This inequality would be equivalent to showing that for $s\in [0,\frac{\pi}{2K}]$ we have that $$ \gamma'(s)\cdot\sigma'(s) \geq \tilde{\gamma}'(s)\cdot\tilde{\sigma}'(s) $$ where $\tilde{\gamma},\tilde{\sigma}$ are unit speed curves on two circles of radius $\frac{1}{K}$ which touch at the point $\gamma(0) = \sigma(0)$ which are traveling in oppposite directions but are constantly curving with curvature $K$. The inner product inequality is also equivalent to showing that $$ ||\gamma'(s)-\sigma'(s)|| \leq || \tilde{\gamma}'(s)- \tilde{\sigma}'(s) || $$

This can be seen by squaring both sides and organizing terms since $$||\gamma'(s)||^2 = ||\sigma'(s)||^2 = ||\tilde{\gamma}'(s)||^2 = ||\tilde{\sigma}'(s)|| = 1$$

For example, in 2D this could be $\tilde{\gamma}(t) = (\frac{1}{K}\cos(Kt),\frac{1}{K}\sin(Kt))$ and $\tilde{\sigma}(t) = (\frac{2-\cos(Kt)}{K},\frac{1}{K}\sin(Kt))$. Then $\tilde{\gamma}'(t) = (-\sin(Kt),\cos(Kt))$, $\tilde{\sigma}'(t) = (\sin(Kt),\cos(Kt))$ and so $\tilde{\gamma}'(0) = \tilde{\sigma}'(0) = (1,0)$ and by double angle identities we have that $\tilde{\gamma}'(t)\cdot \tilde{\sigma}'(t) = \cos(2Kt)$.

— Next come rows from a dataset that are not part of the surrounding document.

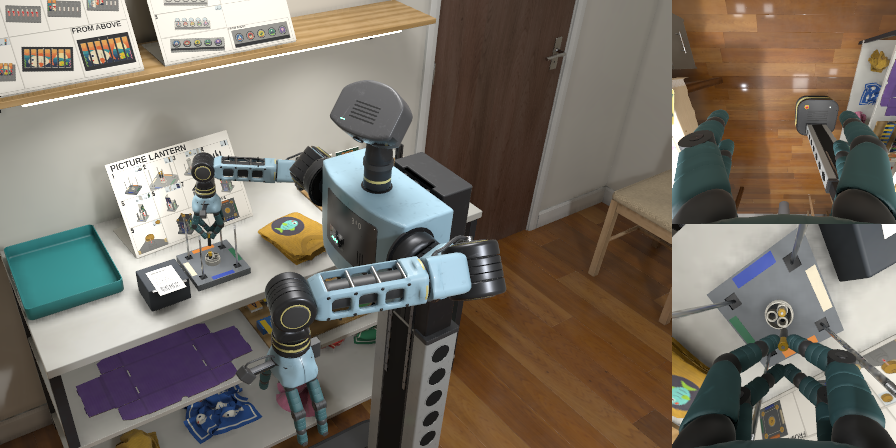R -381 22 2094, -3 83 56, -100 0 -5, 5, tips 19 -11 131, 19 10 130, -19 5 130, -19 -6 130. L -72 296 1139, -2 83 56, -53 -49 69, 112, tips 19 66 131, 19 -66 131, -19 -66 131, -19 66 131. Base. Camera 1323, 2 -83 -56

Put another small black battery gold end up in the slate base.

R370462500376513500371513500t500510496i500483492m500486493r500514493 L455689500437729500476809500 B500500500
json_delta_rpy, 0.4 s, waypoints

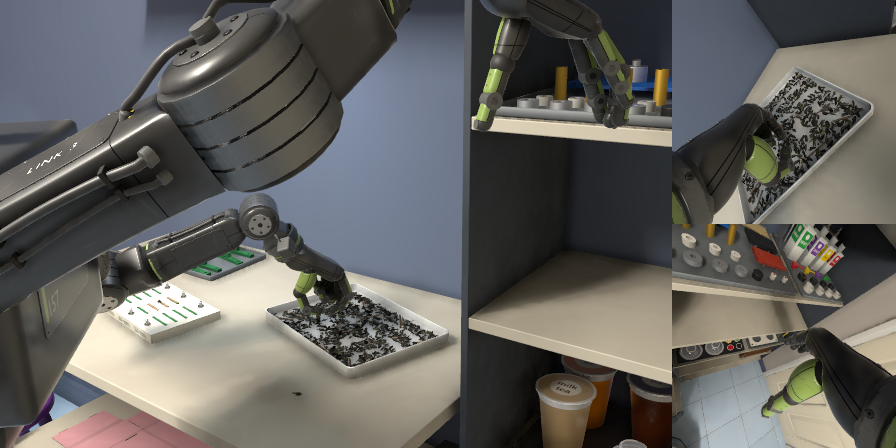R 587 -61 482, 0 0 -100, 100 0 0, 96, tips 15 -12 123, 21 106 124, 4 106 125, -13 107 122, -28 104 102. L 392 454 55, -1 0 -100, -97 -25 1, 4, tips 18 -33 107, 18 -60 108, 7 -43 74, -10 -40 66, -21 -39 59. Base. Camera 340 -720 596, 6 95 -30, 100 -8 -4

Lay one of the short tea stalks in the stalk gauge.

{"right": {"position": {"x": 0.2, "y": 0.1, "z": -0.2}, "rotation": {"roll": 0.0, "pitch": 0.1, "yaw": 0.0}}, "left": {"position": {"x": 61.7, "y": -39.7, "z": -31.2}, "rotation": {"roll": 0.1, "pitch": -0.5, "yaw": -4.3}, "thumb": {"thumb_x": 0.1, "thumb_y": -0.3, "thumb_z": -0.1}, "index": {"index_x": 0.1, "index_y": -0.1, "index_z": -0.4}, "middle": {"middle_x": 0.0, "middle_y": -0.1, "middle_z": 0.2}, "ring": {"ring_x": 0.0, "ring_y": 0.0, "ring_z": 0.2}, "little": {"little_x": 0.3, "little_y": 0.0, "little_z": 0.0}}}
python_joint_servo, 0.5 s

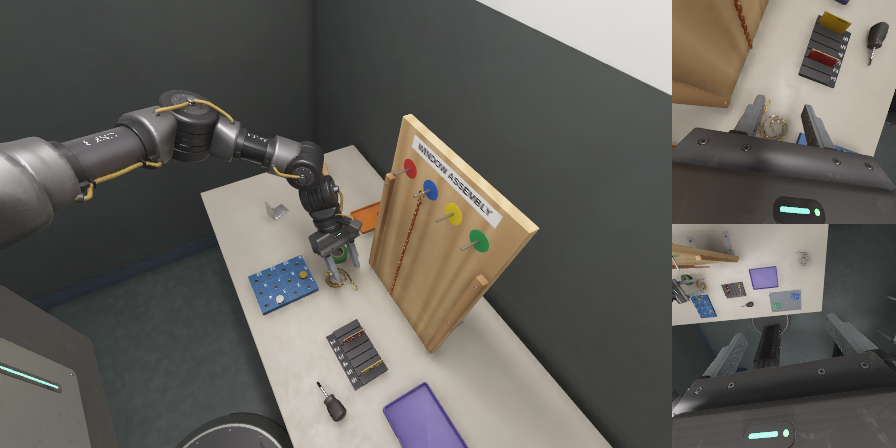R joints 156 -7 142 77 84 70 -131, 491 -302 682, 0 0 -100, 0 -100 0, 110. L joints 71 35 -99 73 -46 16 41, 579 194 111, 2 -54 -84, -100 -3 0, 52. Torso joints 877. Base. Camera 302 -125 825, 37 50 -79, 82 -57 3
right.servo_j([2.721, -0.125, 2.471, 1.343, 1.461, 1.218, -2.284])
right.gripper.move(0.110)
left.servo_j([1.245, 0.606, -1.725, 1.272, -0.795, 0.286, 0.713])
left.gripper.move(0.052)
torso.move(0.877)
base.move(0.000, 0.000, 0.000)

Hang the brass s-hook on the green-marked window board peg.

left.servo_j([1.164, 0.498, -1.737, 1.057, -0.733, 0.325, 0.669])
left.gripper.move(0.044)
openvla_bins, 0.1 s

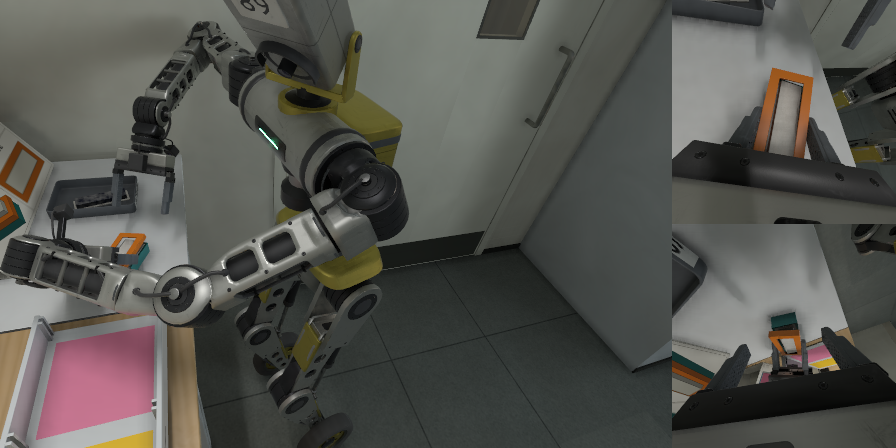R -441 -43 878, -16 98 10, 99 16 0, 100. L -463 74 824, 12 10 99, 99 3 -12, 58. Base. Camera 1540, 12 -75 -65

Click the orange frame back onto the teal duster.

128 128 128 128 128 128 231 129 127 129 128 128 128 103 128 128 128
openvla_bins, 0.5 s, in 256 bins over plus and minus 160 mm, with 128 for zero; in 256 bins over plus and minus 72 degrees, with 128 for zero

So far I have been able to show that if $\kappa_\gamma,\kappa_\sigma$ represent the curvature at time $s$ and $N_\gamma,N_\sigma$ are the unit normal curves for $\gamma$ and $\sigma$ respectively, then we have that $$ \gamma'(s)\cdot\sigma'(s) \geq 1 - 2Ks. $$ This inequality follows from the Fundamental Theorem of Calculus \begin{align*} \gamma'(s)\cdot\sigma'(s) &= \gamma'(0)\cdot\sigma'(0) + \int_0^s\Big(\gamma'(t)\cdot\sigma'(t)\Big)'dt\\ &= 1 + \int_0^s \gamma''(t)\cdot\sigma'(t) + \gamma'(t)\cdot\sigma''(t)dt\\ &= 1 + \int_0^s \kappa_\gamma(t)N_\gamma(t)\cdot\sigma'(t) + \kappa_\sigma(t)\gamma'(t)\cdot N_\sigma(t)dt\\ &\geq 1 - \int_0^s|\kappa_\gamma(t)|+|\kappa_\sigma(t)|dt\\ &\geq 1 - \int_0^s2Kdt\\ &= 1 - 2Ks \end{align*}

I appreciate any recommendations.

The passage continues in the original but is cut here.